Reconhecendo embora a complexidade das questões que podem ser levantadas pela imposição, a
uma pessoa, de «tolerar que o próprio corpo seja utilizado como meio de prova», poderá admitir-
se a validade processual das provas assim obtidas sempre que a lei expressamente preveja esse
meio de prova e as condições do seu exercício – em tais situações, como sejam as dos exemplos
enunciados no âmbito médico-legal, estar-se-á porventura ainda longe de «invadir o campo da
inadmissível autoincriminação coerciva» do examinando.

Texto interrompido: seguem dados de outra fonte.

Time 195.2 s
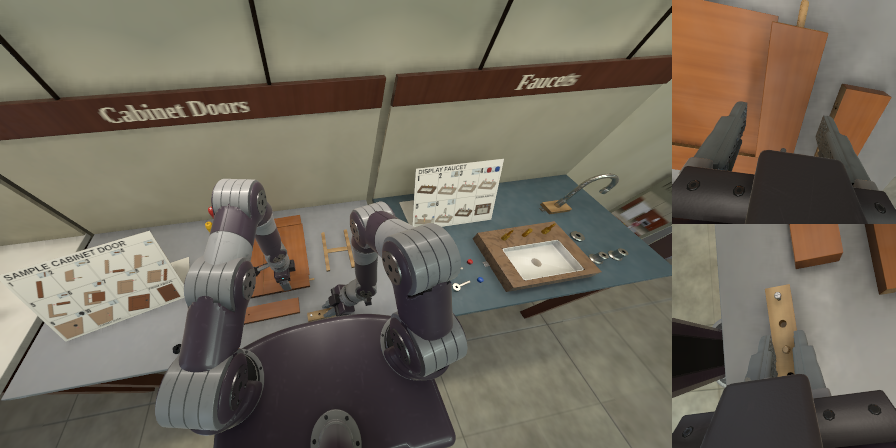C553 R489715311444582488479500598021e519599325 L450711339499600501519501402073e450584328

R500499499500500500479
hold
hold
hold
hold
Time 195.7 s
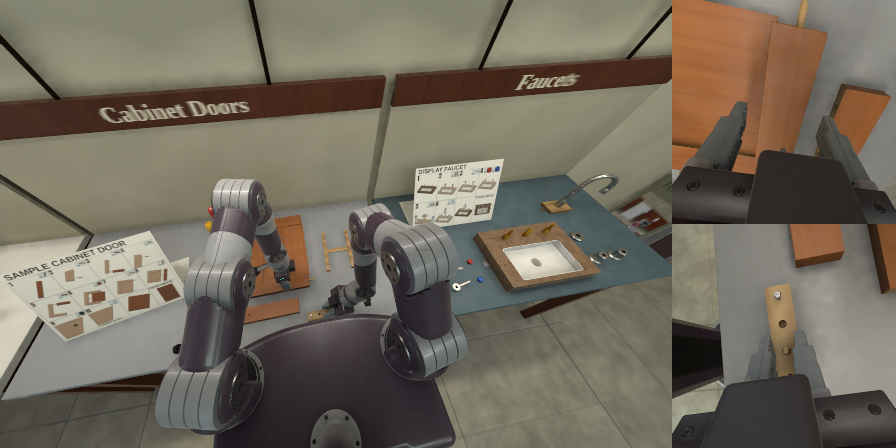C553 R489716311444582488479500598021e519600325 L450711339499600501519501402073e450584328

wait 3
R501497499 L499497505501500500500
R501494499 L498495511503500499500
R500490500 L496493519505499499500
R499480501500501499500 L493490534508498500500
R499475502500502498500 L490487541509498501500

É este também o entendimento do Tribunal Constitucional, o qual, através dos Acórdãos n.ºs
155/07, de 2-3-2007, e 228/07, de 28-3-2007, veio esclarecer que é constitucionalmente
admissível a colheita coativa de vestígios biológicos de um arguido, ao abrigo do art. 172, n.º 1
do CPP, ordenada por um juiz, para determinação de perfil genético.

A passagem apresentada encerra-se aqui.